Who is Abu Nidal?

Abu Nidal, the radical Palestinian guerrilla leader linked to last Friday's attacks at Rome and Vienna airports, is one of the world's most wanted guerrillas. A surviving gunmen in Rome told an investigating magistrate that he belonged to a Palestinian suicide squad linked to Abu Nidal which planned more attacks in Europe. And a caller to a Spanish radio station also said Abu Nidal followers were responsible for the attacks.

Abu Nidal, whose real name is Sabri al-Banna (his nom de guerre means ``Father of the Struggle''), broke with Palestine Liberation Organization chairman Yasser Arafat's Al-Fatah guerrilla group in 1974 and formed the Fatah Revolutionary Council, based first in Baghdad and later in Syria.
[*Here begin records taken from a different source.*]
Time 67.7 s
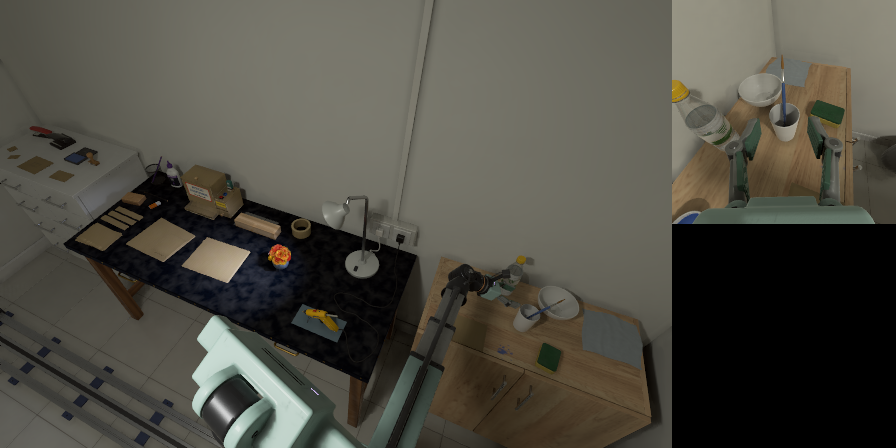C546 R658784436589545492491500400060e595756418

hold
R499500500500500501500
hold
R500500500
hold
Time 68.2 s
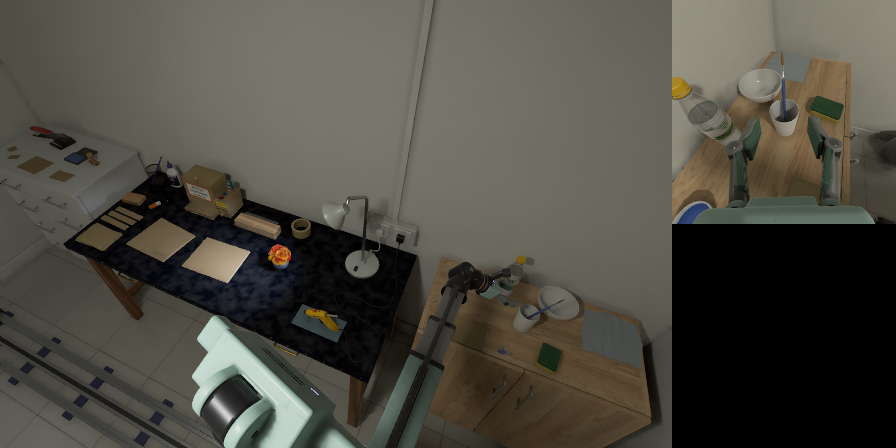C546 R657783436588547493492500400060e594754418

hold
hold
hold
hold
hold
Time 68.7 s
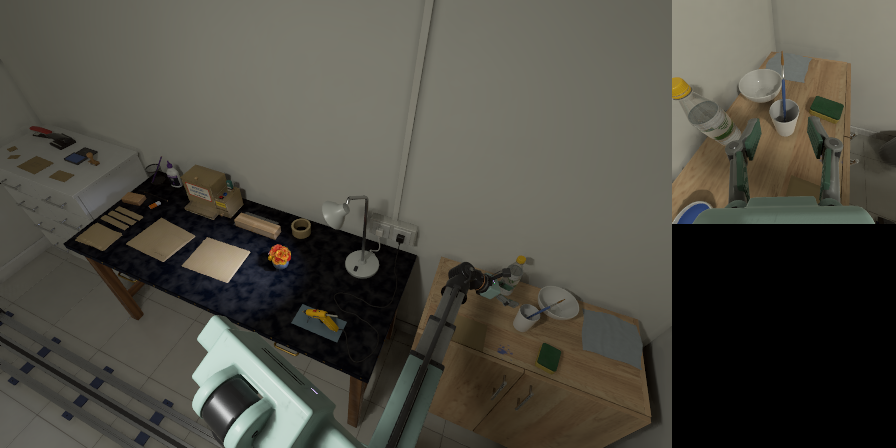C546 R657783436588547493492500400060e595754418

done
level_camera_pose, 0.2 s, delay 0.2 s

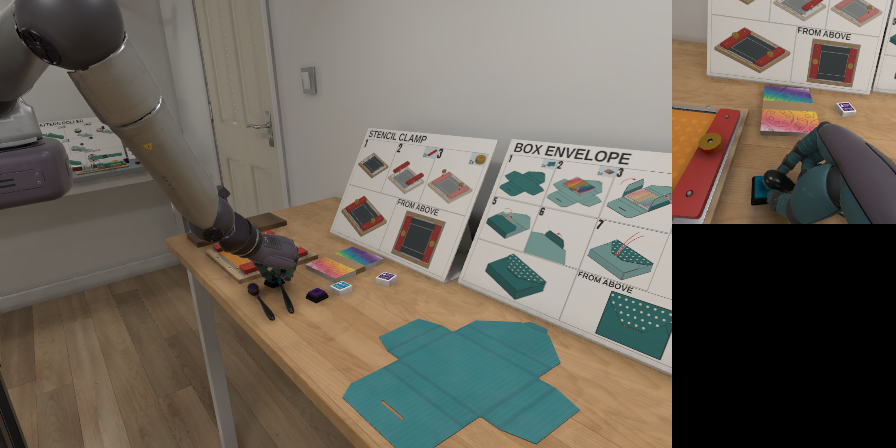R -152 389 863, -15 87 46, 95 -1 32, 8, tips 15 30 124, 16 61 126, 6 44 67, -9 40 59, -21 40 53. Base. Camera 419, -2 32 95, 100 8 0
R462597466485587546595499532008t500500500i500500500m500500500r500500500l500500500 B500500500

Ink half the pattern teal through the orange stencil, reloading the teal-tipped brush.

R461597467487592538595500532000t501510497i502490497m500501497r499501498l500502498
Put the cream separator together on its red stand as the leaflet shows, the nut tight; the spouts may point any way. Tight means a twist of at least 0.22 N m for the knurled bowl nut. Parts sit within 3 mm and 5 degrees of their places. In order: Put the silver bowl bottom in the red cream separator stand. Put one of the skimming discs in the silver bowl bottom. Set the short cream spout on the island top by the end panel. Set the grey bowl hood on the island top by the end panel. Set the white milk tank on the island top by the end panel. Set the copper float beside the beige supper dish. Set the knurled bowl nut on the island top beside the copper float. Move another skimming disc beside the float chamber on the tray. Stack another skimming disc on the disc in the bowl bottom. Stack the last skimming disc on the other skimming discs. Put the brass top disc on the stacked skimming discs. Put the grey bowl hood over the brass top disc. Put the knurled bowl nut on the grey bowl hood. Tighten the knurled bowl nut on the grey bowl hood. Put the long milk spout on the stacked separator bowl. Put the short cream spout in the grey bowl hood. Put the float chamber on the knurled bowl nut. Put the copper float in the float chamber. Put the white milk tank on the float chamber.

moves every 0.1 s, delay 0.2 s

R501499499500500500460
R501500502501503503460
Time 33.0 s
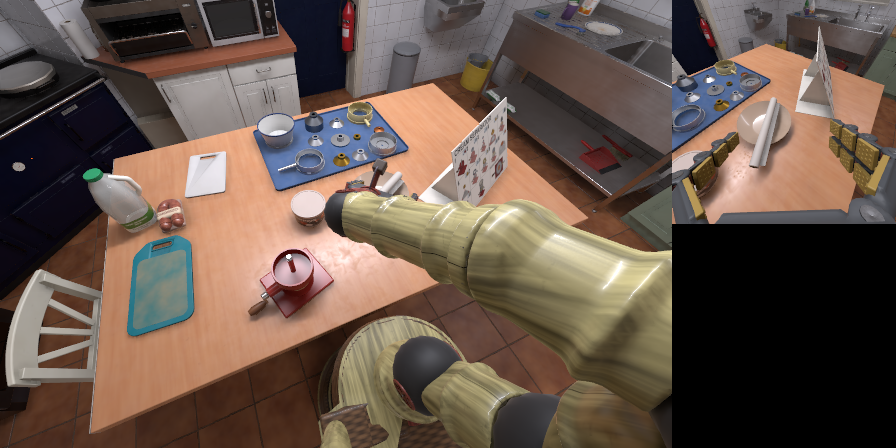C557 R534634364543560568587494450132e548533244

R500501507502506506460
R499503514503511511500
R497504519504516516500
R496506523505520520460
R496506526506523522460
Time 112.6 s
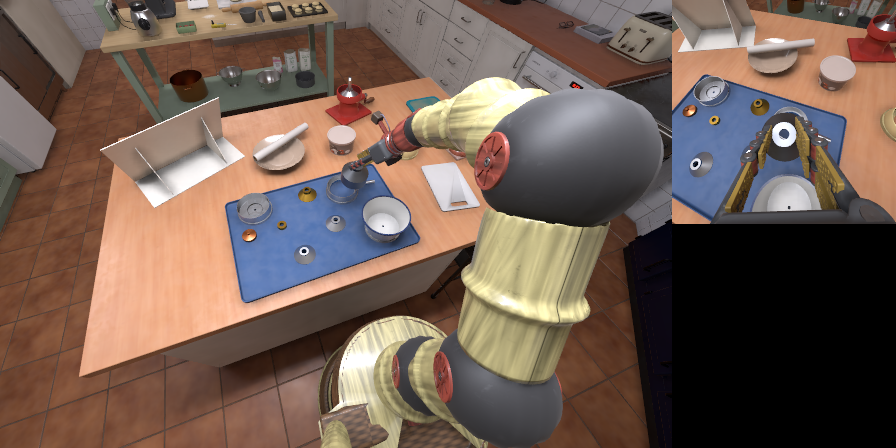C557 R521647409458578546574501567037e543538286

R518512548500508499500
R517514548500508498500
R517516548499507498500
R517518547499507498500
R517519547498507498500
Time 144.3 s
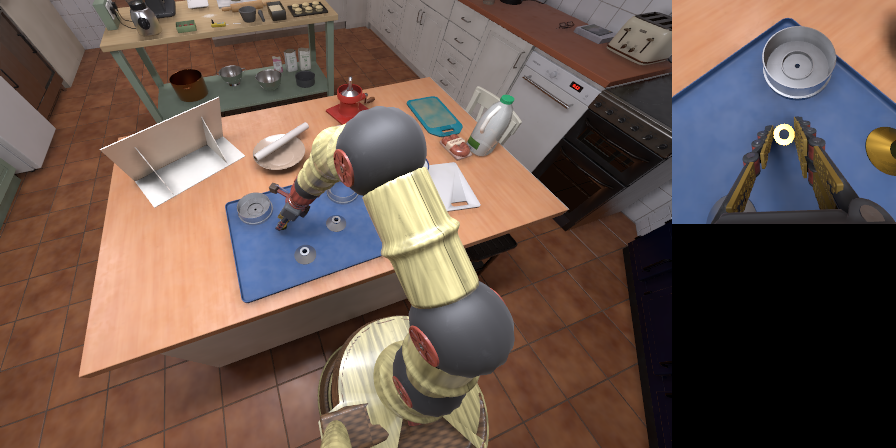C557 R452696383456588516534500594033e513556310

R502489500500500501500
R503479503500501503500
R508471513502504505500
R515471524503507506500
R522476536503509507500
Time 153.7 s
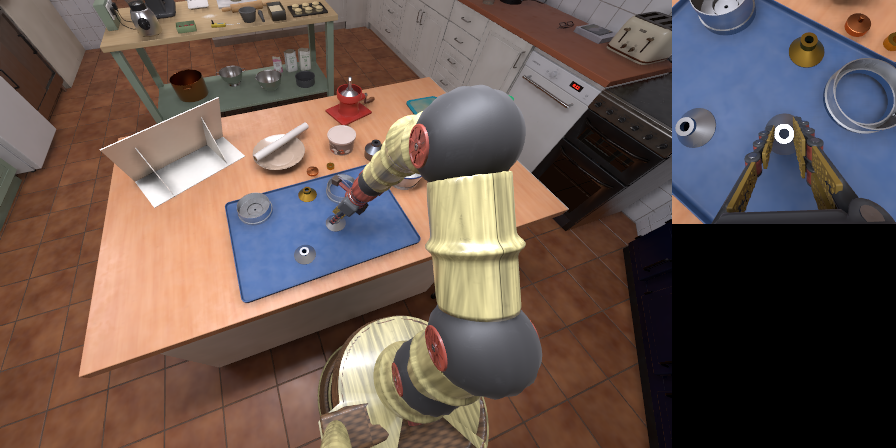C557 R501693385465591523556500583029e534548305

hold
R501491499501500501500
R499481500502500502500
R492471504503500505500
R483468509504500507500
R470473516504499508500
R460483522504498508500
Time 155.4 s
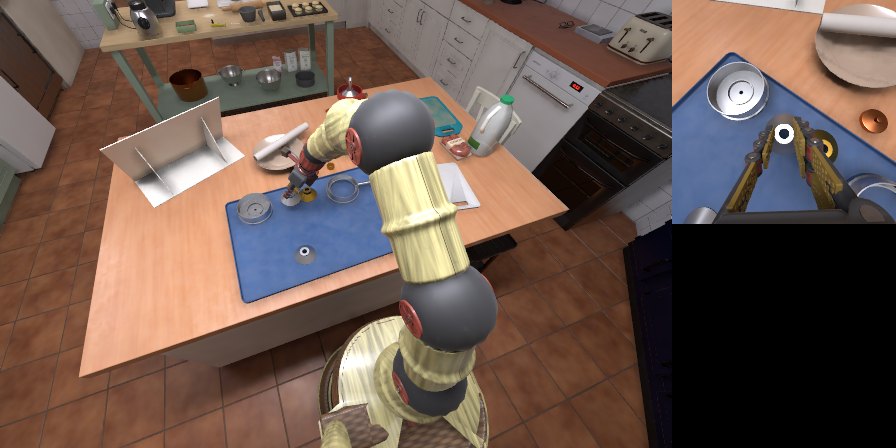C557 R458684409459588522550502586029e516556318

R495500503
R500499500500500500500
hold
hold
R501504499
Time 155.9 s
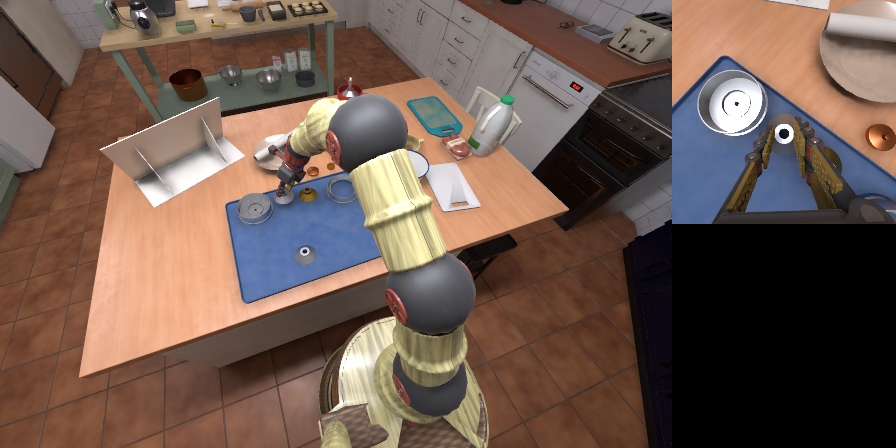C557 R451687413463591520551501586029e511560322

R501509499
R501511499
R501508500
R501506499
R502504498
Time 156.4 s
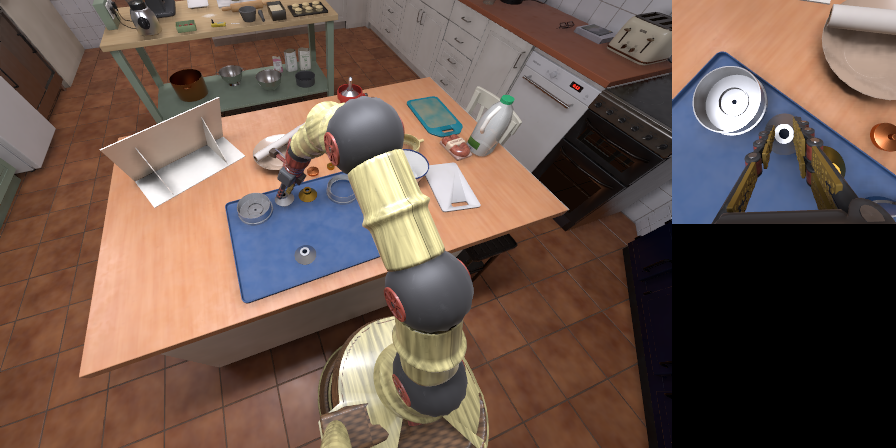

Now believed to be living in Libya, he has been accused of masterminding last month's hijack of an EgyptAir Boeing 727 to Malta in which 60 people died.

His group claimed responsibility for shooting the Israeli ambassador to London in 1982, which sparked Israel's invasion of Lebanon in June of that year.

He was the PLO's main representative in Baghdad until the PLO expelled him in 1974 and sentenced him to death for plotting to kill Mr. Arafat.

Firmly opposed to Arafat's shift toward seeking a negotiated Middle East settlement, Abu Nidal's guerrillas were blamed by European authorities for killing PLO representatives in London, Paris, Brussels, Madrid and Rome in the 1970s.